When we executed the function above, R created a brand new environment for the function to work in. Think back to our first lesson on vectors. We saw this image:

An environment (label in the top left corner of the figure) is a special type of object that makes it possible to create other objects. Environments connect, or bind, object names to their values. Technically speaking, the figure above is wrong, because it puts all objects inside an environment, when an environment itself is an object. Remember that everything in R is an object. However, this figure is a useful abstraction to help us understand the connections between functions and vectors.

Tip

Environments connect, or bind, object names to their values.

At the beginning of the semester, when we first used the assignment operator (<-), we used it to create an object named x that held the value 2. However, we now understand that x <- 2 binds the value 2 to the name x within our current environment (in our case, the Global Environment). Think about an environment like a sandbox that we can sit in to play with all of our objects.

Function Environments and Scoping

When we called the function absoluteValue(num = 5), R created a brand new environment with one object binding: the object 5 was bound to the name num in this brand new environment. (This is the primary use of the = operator; it creates objects to be used within a function’s environment.) Note that we could not see this environment, but it was there. Our absoluteValue() function did its work, returned the absolute value of 5, and then R destroyed the environment it created. When we called the function a second time, R created a brand new environment that had no memory that the first environment ever existed and repeated the same process.

Inspecting the Function Expression

Let’s take a look at the arguments and expression of the function:

(num){
  
  out <- num
  
  if(num > 0){
    return(out)
  }
  
  -1 * out
  
}

When we execute this function by running the code absoluteValue(5), R first creates a brand-new, completely empty environment, and then performs the assignment num = 5 in it.

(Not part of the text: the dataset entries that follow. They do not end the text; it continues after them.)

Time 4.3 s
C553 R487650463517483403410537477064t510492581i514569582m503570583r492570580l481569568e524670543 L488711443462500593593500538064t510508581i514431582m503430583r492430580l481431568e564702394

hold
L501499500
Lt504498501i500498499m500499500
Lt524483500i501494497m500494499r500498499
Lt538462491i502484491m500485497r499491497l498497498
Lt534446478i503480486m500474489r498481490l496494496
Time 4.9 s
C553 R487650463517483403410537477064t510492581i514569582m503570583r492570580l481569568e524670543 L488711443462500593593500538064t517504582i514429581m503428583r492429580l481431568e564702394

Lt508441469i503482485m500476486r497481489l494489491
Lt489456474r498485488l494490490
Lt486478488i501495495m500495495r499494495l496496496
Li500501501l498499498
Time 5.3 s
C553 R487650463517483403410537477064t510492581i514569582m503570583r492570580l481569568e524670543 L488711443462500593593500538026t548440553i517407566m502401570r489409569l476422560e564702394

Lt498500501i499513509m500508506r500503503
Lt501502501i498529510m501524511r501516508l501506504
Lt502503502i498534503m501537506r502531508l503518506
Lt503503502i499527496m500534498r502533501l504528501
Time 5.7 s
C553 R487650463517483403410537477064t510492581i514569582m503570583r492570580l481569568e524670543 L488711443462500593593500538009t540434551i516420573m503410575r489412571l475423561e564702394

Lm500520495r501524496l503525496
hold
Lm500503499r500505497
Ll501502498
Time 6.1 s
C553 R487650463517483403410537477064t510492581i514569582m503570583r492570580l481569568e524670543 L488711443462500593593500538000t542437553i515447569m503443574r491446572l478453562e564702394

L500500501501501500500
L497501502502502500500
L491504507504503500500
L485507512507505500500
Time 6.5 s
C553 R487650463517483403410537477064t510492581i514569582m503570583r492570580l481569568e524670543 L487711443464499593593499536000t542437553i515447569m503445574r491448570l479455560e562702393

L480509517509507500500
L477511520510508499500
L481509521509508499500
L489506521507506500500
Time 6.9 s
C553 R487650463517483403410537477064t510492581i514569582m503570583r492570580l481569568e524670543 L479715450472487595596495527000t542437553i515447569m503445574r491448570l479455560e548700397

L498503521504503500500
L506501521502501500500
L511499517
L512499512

This action is also known as binding, so we could also say that R binds 5 to the name “num” in the function environment.

Then, R executes the code in our expression, line by line, until the last line. So,

  1. R creates an object called out in this new environment and stores the number 5 in it. Then,
  2. R checks to see if the original value of num is positive; if so,
    • R RETURNs the value of out.
    • If this check was not TRUE, then R reaches the last line of the function.
  3. Finally, if R reaches the last line, it sees the expression -1 * out, then evaluates it and returns the results. Because the function has reached its last line, we don’t need to explicitly type a RETURN control—it’s called automatically. Thus, the last line of this expression is to print to the “Console” the contents of the object out contained in the function environment.

Looking “Up”

When a function can’t find an object you reference in one environment, it “looks up” to the “next” environment. This action of “looking up” through environments is called scoping. The “next” environment up from your current environment is called the parent environment.

Now, let’s create a new function that RETURNs the object out without defining it in the function environment:

badTestFun <- function(){
  out
}

badTestFun()
[1] "This is a character string, and clearly not a number."

Now, let’s try it on an object we know doesn’t exist in any environment:

badTestFun2 <- function(){
  object_that_I_know_doesnt_exist_because_this_name_is_long_and_dumb
}

badTestFun2()
Error in badTestFun2(): object 'object_that_I_know_doesnt_exist_because_this_name_is_long_and_dumb' not found
Exercises
  1. Discuss what you think just happened. Why did badTestFun() return something while badTestFun2() triggered an error?
  2. Execute the search() function. What do you think this function returns?